Programming Note: In observance of Presidents Day, we will not be publishing blogs on Monday. We’ll return Tuesday.

Liz Dunshee

February 13, 2025

Shareholder Proposals: New Staff Legal Bulletin Restores “Case-by-Case” Approach to No-Action Process

Yesterday, the Corp Fin Staff published Staff Legal Bulletin 14M. SLB 14M addresses various aspects of the Rule 14-8 shareholder proposal process, but most significantly it rescinds SLB 14L – which was published in 2021 and had made it easier for proponents to put environmental & social proposals to a vote. Now, we hopefully are returning to more of a middle ground. Here’s an excerpt from the new SLB:

[I]t is the staff’s view that a “case-by-case” consideration of a particular company’s facts and circumstances is a key factor in the analysis of shareholder proposals that raise significant policy issues. In addition, the text of Rule 14a-8(i)(5) references the relationship of the proposal to the individual company, requiring analysis of whether the proposal is “significantly related to the company’s business.”

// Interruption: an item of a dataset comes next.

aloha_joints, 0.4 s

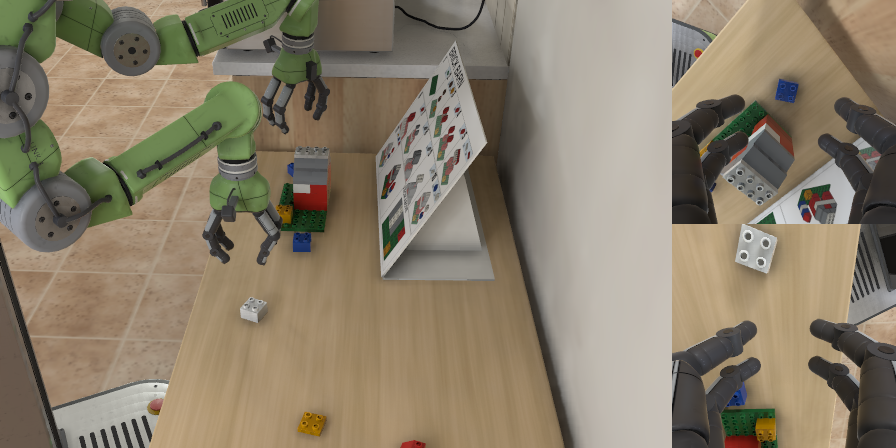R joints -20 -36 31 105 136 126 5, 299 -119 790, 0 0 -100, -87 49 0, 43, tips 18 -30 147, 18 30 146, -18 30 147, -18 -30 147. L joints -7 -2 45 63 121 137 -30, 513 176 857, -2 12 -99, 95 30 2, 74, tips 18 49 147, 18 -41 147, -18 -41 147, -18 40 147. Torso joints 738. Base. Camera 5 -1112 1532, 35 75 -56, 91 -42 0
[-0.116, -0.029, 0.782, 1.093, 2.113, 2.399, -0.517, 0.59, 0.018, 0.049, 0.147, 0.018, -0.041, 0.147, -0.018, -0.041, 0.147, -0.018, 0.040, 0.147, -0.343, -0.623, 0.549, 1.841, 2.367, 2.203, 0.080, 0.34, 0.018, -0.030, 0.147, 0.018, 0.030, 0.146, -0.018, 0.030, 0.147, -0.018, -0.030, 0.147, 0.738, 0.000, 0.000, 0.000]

Accordingly, where relevant to the arguments raised to the staff by companies and proponents, the staff will consider whether a proposal is otherwise significantly related to a particular company’s business, in the case of Rule 14a-8(i)(5), or focuses on a significant policy issue that has a sufficient nexus to a particular company, in the case of Rule 14a-8(i)(7). Our views on the application of both rules are described below.

As usual, the SLB contains the disclaimer that the bulletin is not a rule, regulation, or statement of the Commission, it has not been approved or disapproved by the Commission, and it does not alter or amend applicable law or create new or additional obligations for any person. (That’s important because the Government Accountability Office said a couple of years ago that Bulletins are rules that must be submitted to Congress.) But “rule” or “no rule,” these SLBs tend to inform the (informal, non-binding) no-action process that applies to a company’s decision to exclude a Rule 14a-8 shareholder proposal from its proxy statement. We all pay attention when a new one arrives – and when an old one is put out to pasture.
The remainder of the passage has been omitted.